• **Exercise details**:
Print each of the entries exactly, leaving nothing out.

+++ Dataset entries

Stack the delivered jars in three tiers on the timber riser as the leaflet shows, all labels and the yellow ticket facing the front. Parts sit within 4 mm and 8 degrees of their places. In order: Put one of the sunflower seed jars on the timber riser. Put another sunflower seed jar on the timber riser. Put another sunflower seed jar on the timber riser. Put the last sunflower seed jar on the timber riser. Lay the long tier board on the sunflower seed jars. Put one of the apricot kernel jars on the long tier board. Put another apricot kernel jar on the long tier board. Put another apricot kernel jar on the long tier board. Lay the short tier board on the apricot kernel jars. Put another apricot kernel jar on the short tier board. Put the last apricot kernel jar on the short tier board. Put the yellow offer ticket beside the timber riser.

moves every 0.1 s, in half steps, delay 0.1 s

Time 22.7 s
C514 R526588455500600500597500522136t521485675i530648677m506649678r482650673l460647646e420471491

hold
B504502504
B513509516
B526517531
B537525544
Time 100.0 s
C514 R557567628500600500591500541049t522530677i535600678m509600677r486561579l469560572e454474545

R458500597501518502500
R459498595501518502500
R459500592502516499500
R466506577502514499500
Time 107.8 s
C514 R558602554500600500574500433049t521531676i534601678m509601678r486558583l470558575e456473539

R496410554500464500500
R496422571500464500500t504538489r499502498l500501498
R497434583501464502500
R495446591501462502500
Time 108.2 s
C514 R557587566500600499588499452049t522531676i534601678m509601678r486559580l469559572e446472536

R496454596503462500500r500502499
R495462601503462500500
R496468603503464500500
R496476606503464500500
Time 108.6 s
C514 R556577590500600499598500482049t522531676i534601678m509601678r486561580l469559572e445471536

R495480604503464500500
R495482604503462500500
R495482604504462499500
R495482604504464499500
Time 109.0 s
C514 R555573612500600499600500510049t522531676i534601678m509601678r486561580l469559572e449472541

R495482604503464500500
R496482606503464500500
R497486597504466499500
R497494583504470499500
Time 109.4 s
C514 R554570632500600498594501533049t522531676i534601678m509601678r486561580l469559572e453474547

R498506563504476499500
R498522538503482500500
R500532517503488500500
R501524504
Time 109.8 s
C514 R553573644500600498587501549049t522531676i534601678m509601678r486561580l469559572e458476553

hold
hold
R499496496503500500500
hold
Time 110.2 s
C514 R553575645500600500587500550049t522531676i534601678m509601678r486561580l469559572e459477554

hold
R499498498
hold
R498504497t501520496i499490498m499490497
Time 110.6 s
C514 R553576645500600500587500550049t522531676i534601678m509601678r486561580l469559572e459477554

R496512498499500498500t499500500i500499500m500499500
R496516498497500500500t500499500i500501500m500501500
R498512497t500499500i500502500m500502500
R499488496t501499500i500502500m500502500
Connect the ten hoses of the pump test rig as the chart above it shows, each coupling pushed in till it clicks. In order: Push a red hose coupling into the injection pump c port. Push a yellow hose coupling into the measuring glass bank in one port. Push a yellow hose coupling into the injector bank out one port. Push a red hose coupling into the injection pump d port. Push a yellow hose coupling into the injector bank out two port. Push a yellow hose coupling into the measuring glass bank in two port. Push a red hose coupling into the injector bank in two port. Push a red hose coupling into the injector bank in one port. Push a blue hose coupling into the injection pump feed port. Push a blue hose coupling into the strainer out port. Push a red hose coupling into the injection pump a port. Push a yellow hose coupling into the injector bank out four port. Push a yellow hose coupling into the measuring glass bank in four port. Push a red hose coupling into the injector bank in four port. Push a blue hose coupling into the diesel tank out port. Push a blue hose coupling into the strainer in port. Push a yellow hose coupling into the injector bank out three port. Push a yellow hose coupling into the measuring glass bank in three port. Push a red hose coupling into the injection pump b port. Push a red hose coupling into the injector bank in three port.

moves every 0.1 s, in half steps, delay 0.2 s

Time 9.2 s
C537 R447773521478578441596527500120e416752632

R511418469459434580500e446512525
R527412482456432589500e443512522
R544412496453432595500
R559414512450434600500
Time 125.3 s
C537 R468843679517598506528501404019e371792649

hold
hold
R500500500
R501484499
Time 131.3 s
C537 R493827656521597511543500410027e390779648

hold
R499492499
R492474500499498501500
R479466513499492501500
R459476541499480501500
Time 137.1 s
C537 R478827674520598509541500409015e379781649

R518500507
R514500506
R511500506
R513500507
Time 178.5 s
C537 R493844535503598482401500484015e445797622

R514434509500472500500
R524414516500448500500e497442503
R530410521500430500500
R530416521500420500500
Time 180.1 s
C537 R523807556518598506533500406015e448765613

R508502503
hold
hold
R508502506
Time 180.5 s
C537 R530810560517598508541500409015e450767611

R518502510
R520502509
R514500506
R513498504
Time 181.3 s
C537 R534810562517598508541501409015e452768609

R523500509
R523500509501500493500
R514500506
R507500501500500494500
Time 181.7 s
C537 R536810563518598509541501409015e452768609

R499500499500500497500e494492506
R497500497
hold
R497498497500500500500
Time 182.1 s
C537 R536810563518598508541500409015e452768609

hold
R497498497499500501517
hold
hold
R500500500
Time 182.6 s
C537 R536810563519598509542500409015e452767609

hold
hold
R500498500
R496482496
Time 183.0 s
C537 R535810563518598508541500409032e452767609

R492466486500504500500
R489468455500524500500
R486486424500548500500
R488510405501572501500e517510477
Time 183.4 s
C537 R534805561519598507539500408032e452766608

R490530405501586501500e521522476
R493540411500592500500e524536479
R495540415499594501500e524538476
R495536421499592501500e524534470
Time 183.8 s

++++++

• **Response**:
Stack the delivered jars in three tiers on the timber riser as the leaflet shows, all labels and the yellow ticket facing the front. Parts sit within 4 mm and 8 degrees of their places. In order: Put one of the sunflower seed jars on the timber riser. Put another sunflower seed jar on the timber riser. Put another sunflower seed jar on the timber riser. Put the last sunflower seed jar on the timber riser. Lay the long tier board on the sunflower seed jars. Put one of the apricot kernel jars on the long tier board. Put another apricot kernel jar on the long tier board. Put another apricot kernel jar on the long tier board. Lay the short tier board on the apricot kernel jars. Put another apricot kernel jar on the short tier board. Put the last apricot kernel jar on the short tier board. Put the yellow offer ticket beside the timber riser.

moves every 0.1 s, in half steps, delay 0.1 s

Time 22.7 s
C514 R526588455500600500597500522136t521485675i530648677m506649678r482650673l460647646e420471491

hold
B504502504
B513509516
B526517531
B537525544
Time 100.0 s
C514 R557567628500600500591500541049t522530677i535600678m509600677r486561579l469560572e454474545

R458500597501518502500
R459498595501518502500
R459500592502516499500
R466506577502514499500
Time 107.8 s
C514 R558602554500600500574500433049t521531676i534601678m509601678r486558583l470558575e456473539

R496410554500464500500
R496422571500464500500t504538489r499502498l500501498
R497434583501464502500
R495446591501462502500
Time 108.2 s
C514 R557587566500600499588499452049t522531676i534601678m509601678r486559580l469559572e446472536

R496454596503462500500r500502499
R495462601503462500500
R496468603503464500500
R496476606503464500500
Time 108.6 s
C514 R556577590500600499598500482049t522531676i534601678m509601678r486561580l469559572e445471536

R495480604503464500500
R495482604503462500500
R495482604504462499500
R495482604504464499500
Time 109.0 s
C514 R555573612500600499600500510049t522531676i534601678m509601678r486561580l469559572e449472541

R495482604503464500500
R496482606503464500500
R497486597504466499500
R497494583504470499500
Time 109.4 s
C514 R554570632500600498594501533049t522531676i534601678m509601678r486561580l469559572e453474547

R498506563504476499500
R498522538503482500500
R500532517503488500500
R501524504
Time 109.8 s
C514 R553573644500600498587501549049t522531676i534601678m509601678r486561580l469559572e458476553

hold
hold
R499496496503500500500
hold
Time 110.2 s
C514 R553575645500600500587500550049t522531676i534601678m509601678r486561580l469559572e459477554

hold
R499498498
hold
R498504497t501520496i499490498m499490497
Time 110.6 s
C514 R553576645500600500587500550049t522531676i534601678m509601678r486561580l469559572e459477554

R496512498499500498500t499500500i500499500m500499500
R496516498497500500500t500499500i500501500m500501500
R498512497t500499500i500502500m500502500
R499488496t501499500i500502500m500502500
Connect the ten hoses of the pump test rig as the chart above it shows, each coupling pushed in till it clicks. In order: Push a red hose coupling into the injection pump c port. Push a yellow hose coupling into the measuring glass bank in one port. Push a yellow hose coupling into the injector bank out one port. Push a red hose coupling into the injection pump d port. Push a yellow hose coupling into the injector bank out two port. Push a yellow hose coupling into the measuring glass bank in two port. Push a red hose coupling into the injector bank in two port. Push a red hose coupling into the injector bank in one port. Push a blue hose coupling into the injection pump feed port. Push a blue hose coupling into the strainer out port. Push a red hose coupling into the injection pump a port. Push a yellow hose coupling into the injector bank out four port. Push a yellow hose coupling into the measuring glass bank in four port. Push a red hose coupling into the injector bank in four port. Push a blue hose coupling into the diesel tank out port. Push a blue hose coupling into the strainer in port. Push a yellow hose coupling into the injector bank out three port. Push a yellow hose coupling into the measuring glass bank in three port. Push a red hose coupling into the injection pump b port. Push a red hose coupling into the injector bank in three port.

moves every 0.1 s, in half steps, delay 0.2 s

Time 9.2 s
C537 R447773521478578441596527500120e416752632

R511418469459434580500e446512525
R527412482456432589500e443512522
R544412496453432595500
R559414512450434600500
Time 125.3 s
C537 R468843679517598506528501404019e371792649

hold
hold
R500500500
R501484499
Time 131.3 s
C537 R493827656521597511543500410027e390779648

hold
R499492499
R492474500499498501500
R479466513499492501500
R459476541499480501500
Time 137.1 s
C537 R478827674520598509541500409015e379781649

R518500507
R514500506
R511500506
R513500507
Time 178.5 s
C537 R493844535503598482401500484015e445797622

R514434509500472500500
R524414516500448500500e497442503
R530410521500430500500
R530416521500420500500
Time 180.1 s
C537 R523807556518598506533500406015e448765613

R508502503
hold
hold
R508502506
Time 180.5 s
C537 R530810560517598508541500409015e450767611

R518502510
R520502509
R514500506
R513498504
Time 181.3 s
C537 R534810562517598508541501409015e452768609

R523500509
R523500509501500493500
R514500506
R507500501500500494500
Time 181.7 s
C537 R536810563518598509541501409015e452768609

R499500499500500497500e494492506
R497500497
hold
R497498497500500500500
Time 182.1 s
C537 R536810563518598508541500409015e452768609

hold
R497498497499500501517
hold
hold
R500500500
Time 182.6 s
C537 R536810563519598509542500409015e452767609

hold
hold
R500498500
R496482496
Time 183.0 s
C537 R535810563518598508541500409032e452767609

R492466486500504500500
R489468455500524500500
R486486424500548500500
R488510405501572501500e517510477
Time 183.4 s
C537 R534805561519598507539500408032e452766608

R490530405501586501500e521522476
R493540411500592500500e524536479
R495540415499594501500e524538476
R495536421499592501500e524534470
Time 183.8 s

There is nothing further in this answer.